Noah Smith’s Six Reasons Cultural Appropriation Is Great
Noah Smith, the economics blogger behind Noahpinion, has written extensively on why cultural appropriation is actually beneficial. His classic essay lays out six reasons we should celebrate cultural mixing rather than police it.
Archived tweetThe single best quote about cultural appropriation that I've ever seen https://t.co/7e0bgRras9
Noah Smith 🐇🇺🇸🇺🇦🇹🇼 @Noahpinion February 06, 2026
Product diversity: Japanese-Italian restaurants in Tokyo mean more dining options, more fun cities, better lives. It explodes product variety and creates weird hybrids—like mentaiko pasta and California rolls—that no purity-focused culture would invent on its own.” And pasta itself? A failed Italian attempt to copy Chinese noodles. Thank God for failures.
Beneficial mutation: Almost every modern genre of popular music is influenced by blues, jazz, or hip-hop.

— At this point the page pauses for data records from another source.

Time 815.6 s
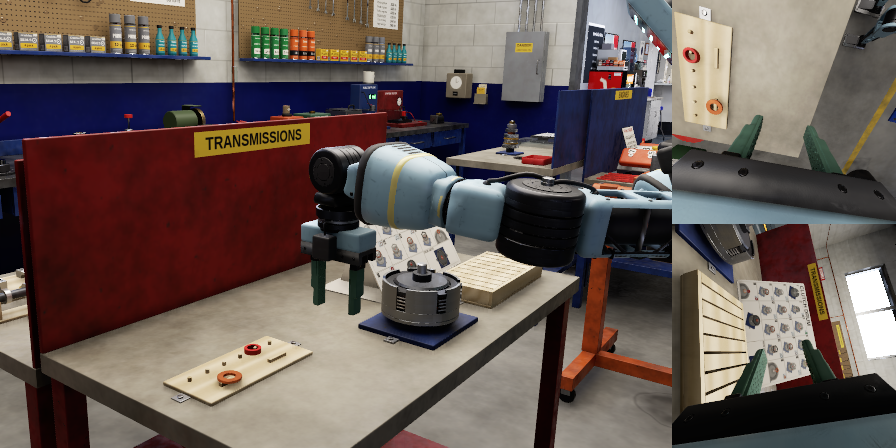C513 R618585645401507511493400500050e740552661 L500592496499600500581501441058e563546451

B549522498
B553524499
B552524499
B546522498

The Beatles, Led Zeppelin, Sublime, Daft Punk — all “appropriated” from Black American music and created something new. Sometimes mutations are lame . Often they’re revolutionary.
Consumer demand spillover: How many white kids got into rap through Eminem and then discovered Black artists? Elvis probably funneled money to Chuck Berry. Appropriators create gateways to more authentic work.

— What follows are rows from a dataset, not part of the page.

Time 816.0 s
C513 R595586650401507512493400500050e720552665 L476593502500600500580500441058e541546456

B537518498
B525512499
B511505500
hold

Immigrant opportunity: Panda Express helped develop a general American taste for “Chinese food” — which created business for authentic Chinese restaurants staffed by Chinese immigrants. Cultural appropriation creates jobs.
Cultural empathy: Some white kids who listened to hip-hop went to shows, saw Black people outside conservative media narratives, and developed actual sympathy for movements fighting for better lives. Smith’s own father got into rock, then blues, then went to clubs in the Black part of town, made friends, and participated in civil rights demonstrations. Without that cultural appropriation, he might have bought the line that Black protesters were thugs.

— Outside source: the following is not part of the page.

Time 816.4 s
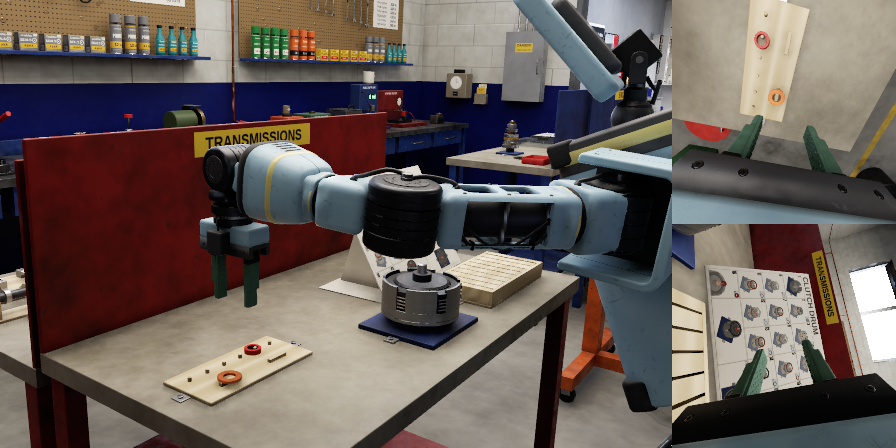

The Segregationist Logic of “Stay In Your Lane”
If you take anti-appropriation arguments seriously, the logical endpoint is segregation.
Mark Alexander makes this point sharply in his Substack. A drum circle in Vermont was banned from a farmer’s market for playing Jamaican rhythms, at least as one musician tells it. The management said justice was served.
Should Awadagin Pratt be forbidden from playing Chopin? Should Yuja Wang stop performing Prokofiev? If we applied cultural appropriation rules consistently, that’s where we’d end up. Even a white guy couldn’t play Chopin because he’s not Polish. The absurdity compounds.
The “cultural” part is a lie. What’s really happening is segregation by skin color — and the irony is that the loudest anti-appropriation voices tend to be white academics, not the actual artists.
Free Your Mind
Clinton’s philosophy runs deeper than alien jokes. His maxim: “Free your mind and your ass will follow” — which he compares to “Let go and use the Force, Luke.” If your head isn’t right, everything you try to fix will be messed up.
When doo-wop died in the 1960s, he was “sad but excited to see what was next.” You can’t hold on or you become “antique real quick, like the Ink Spots.” Change isn’t a threat — it’s how culture stays alive.
On finding great musicians: “Somebody you can’t control, or won’t do it normal. Anything that gets on your nerves — the parents don’t like, the old musicians don’t like, and kids seem to be liking it — that’s usually the shit.”
Clinton’s optimism is grounded: “Whatever happened, that’s the way it’s supposed to be. You just have to figure your way how to dance your way out of your constriction.”
Culture isn’t a scarce resource to be hoarded. It’s a groove to be shared. Every great musical movement in American history came from people learning from each other, blending together, creating something new. The alternative — cultural segregation enforced by online hall monitors — is both logically absurd and morally bankrupt.
George Clinton has been making this point through his art for 60 years. Now he’s made it explicit: We’re one planet, one groove. As George says, “We’ve got to get over this shit of not getting along with each other.”
Related Links
-
Rolling Stone: George Clinton on Aliens, Trump, LSD (Rolling Stone)
-
Noahpinion: Cultural appropriation is great! (Noahpinion)
-
George Clinton's real and bizarre UFO encounters (Far Out Magazine)
-
The 'Cultural Appropriation' Idea is Racist (Mark Alexander Substack)
Comments (0)
Sign in to join the conversation.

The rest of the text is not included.